A new technical paper, “3D atomic-scale metrology of strain relaxation and roughness in Gate-All-Around transistors via electron ptychography,” was published by researchers at Cornell University, ASM and TSMC.
Abstract
“Next-generation semiconductor devices are adopting three-dimensional (3D) architectures with feature sizes in the few-nanometer regime, creating a need for atomic-scale metrology to identify and resolve performance-limiting fabrication challenges. X-ray methods provide 3D information but lack atomic resolution, while conventional electron microscopy offers limited depth sensitivity. Here we show how multislice electron ptychography, a computational microscopy technique with sub-Ångström lateral and nanometer-scale depth resolution, enables 3D imaging of buried device structures. We image prototype gate-all-around transistors and directly quantify roughness, strain, and defects at the interface of the 3D gate oxide wrapped around the channel. We find that silicon in the 5-nm-thick channel relaxes away from the interfaces, leaving only ~60% of atoms in a bulk-like structure. From a single dataset, ptychography provides quantitative metrology of atomic-scale interface roughness in 3D, previously accessible only through indirect inference, along with strain and other structural parameters needed for device modeling and process development.”

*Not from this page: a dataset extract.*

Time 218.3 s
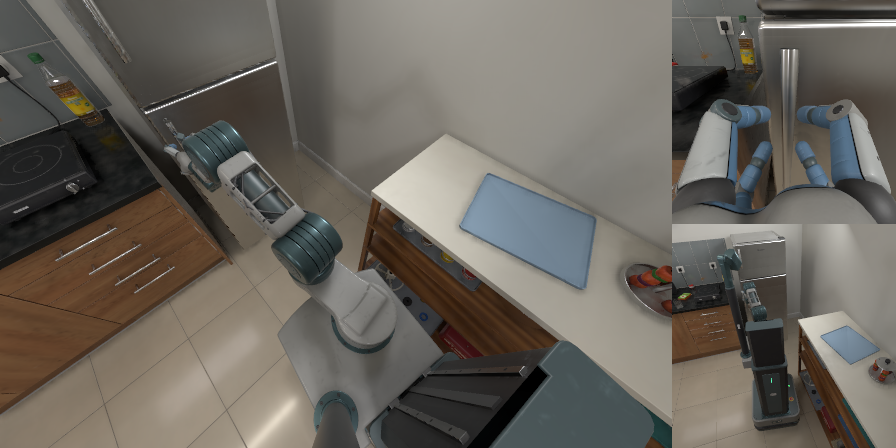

Find the technical paper here. February 2026. Note, this is an unedited version of this manuscript to give early access to its findings.
Karapetyan, S., Zeltmann, S.E., Wilk, G. et al. 3D atomic-scale metrology of strain relaxation and roughness in Gate-All-Around transistors via electron ptychography. Nat Commun (2026). https://doi.org/10.1038/s41467-026-69733-1. Creative Commons license.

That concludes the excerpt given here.